Yes, that's true but if we assume a Lisp-style syntax it should be straight forward to allow:

|(defrule foo
| (fact (slot (?a (?b (?c ?) ?) ?)))
| =>)

for Python I'm thinking something like:

|def foo(fact = Fact):
| if fact(slot == [a [b [c _] _] _]):
| pass

but this assumes matching exactly 1 item for each ?. If we were to allow, for example, ?* and ?+ to express match 0 or more and match 1 or more it gets a lot more complicated and we'd also end up with the combinatorial explosion of multislots unless we'd only allow those for placeholder variables.

woolfel sa...

yeah, as far as I know, or as I am told by art people. it is the explosion that is the main concern. JESS multislots work differently, so they could nest multislot, if the java object is modeled that way :)

Johan Lindberg sa...

and how do you handle Multislots in Jamocha?

woolfel sa...

jamocha handles it the same way as JESS. I only make shallow copies of the java objects to deffacts. if the user doesn't assert the nested object, the engine might not be able access the nested value.

for example, if the user declares the object with defclass, but doesn't declare the nested object, Jamocha wouldn't know how to access the nested slots.

in theory, the engine could traverse the object graph and automatically declare every unique class, but that runs into a potential problem with deftemplate name collision.

Johan Lindberg sa...

Ok.
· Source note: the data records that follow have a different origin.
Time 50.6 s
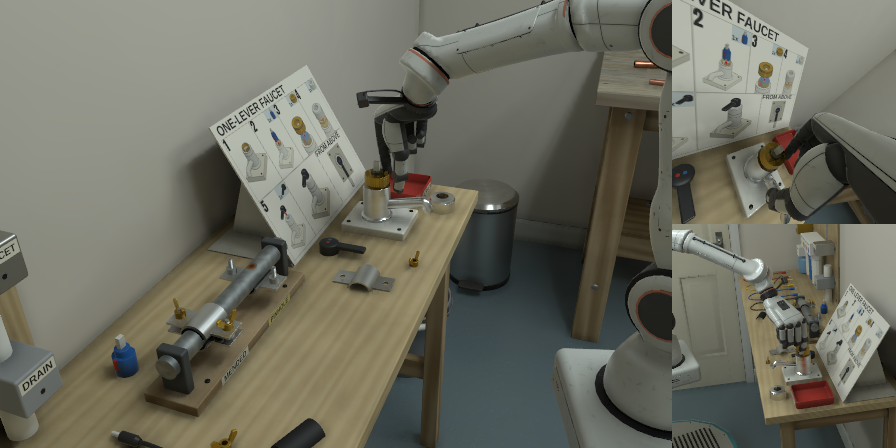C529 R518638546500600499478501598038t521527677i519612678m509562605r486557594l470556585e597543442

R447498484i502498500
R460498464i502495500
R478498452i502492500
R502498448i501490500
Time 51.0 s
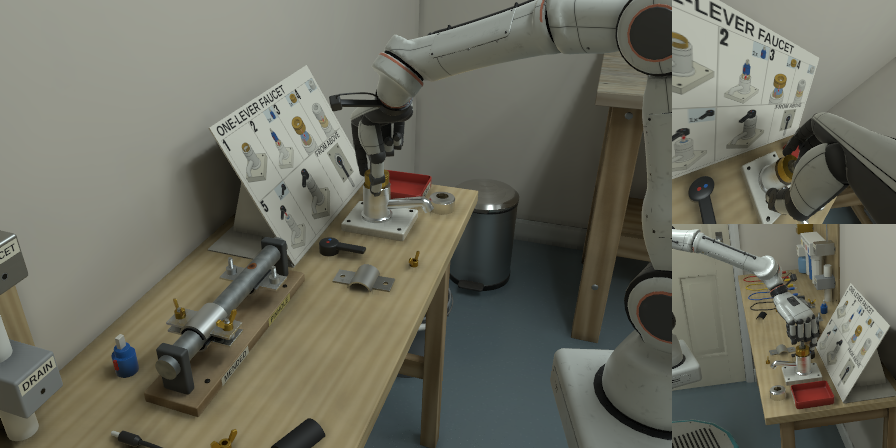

I see. It's of course difficult to handle something that hasn't been declared. But I was more thinking about, for example, arrays of primitive values.

Say I have a 3D Java ArrayList which could be referenced using: value = arrayList[x][y][z]. Is it possible to match an individual value using multifields?
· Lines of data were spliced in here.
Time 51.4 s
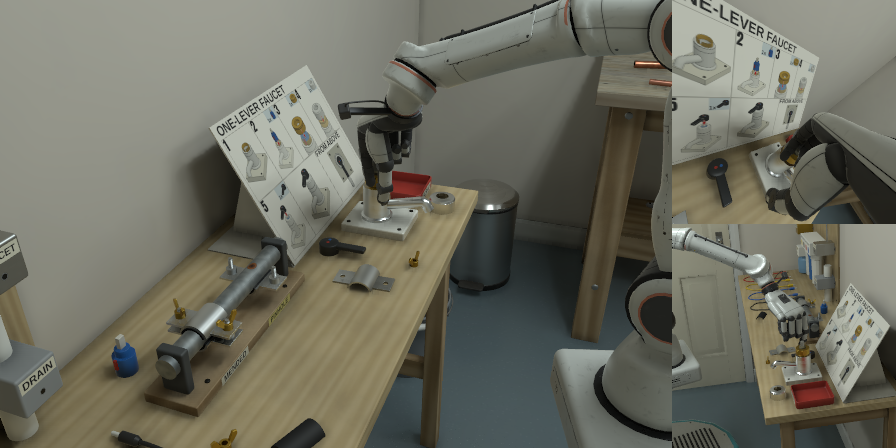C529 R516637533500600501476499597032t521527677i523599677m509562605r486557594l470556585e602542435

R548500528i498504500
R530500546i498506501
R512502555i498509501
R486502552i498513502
If you're only making shallow copies I guess you won't even have access to all of the ArrayList.

Johan Lindberg sa...

Is it possible to match an individual value using multifields?

What I meant to ask was: Is it possible to match an individual value in such a multislot?

woolfel sa...

One way to do that is with TESTCE, which looks like this in a rule.

(test (member$ ?var $?multivar) )

What I've done in the past is write a custom function and use it in a testce.

Johan Lindberg sa...

Yes, but (test (member$ ?var $?multivar)) tests if a value *exists* in the MultiField.

What I meant was if you could assign a value to a variable (value) given three other variables (x, y and z) to indicate a position within a nested multislot?

woolfel sa...

From Jess docs, it supports this.

Jess> (defrule match-list-with-bacon
(grocery-list $? bacon $?)
=>
(printout t "Yes, bacon is on the list" crlf))
TRUE

Jess> (assert (grocery-list eggs milk bacon))
<Fact-0>

Jess> (run)
Yes, bacon is on the list
1


does that answer your question?

Johan Lindberg sa...

does that answer your question?

Well, no.

I'm afraid we're talking past each other. I guess it's true what they say about communicating via blog posts, comments and forums ;-)

It's quite possible (and probable) that I'm chasing after something I've misread in one of your comments.

I'm sorry to have wasted your time on this. It's very kind of you to keep answering and keep coming up with examples but I'll check out the latest Jamocha from SVN and experiment instead. That way, we can continue the discussion around working code instead of figments of my imagination ;-)

woolfel sa...

no problem. I think I see where I mis-interpreted it. You want to know the position of a given variable binding in a multislot right?

I think by default, JESS doesn't support that. You could always write a user function and use it from a TEST CE to determine the position of value in a multislot.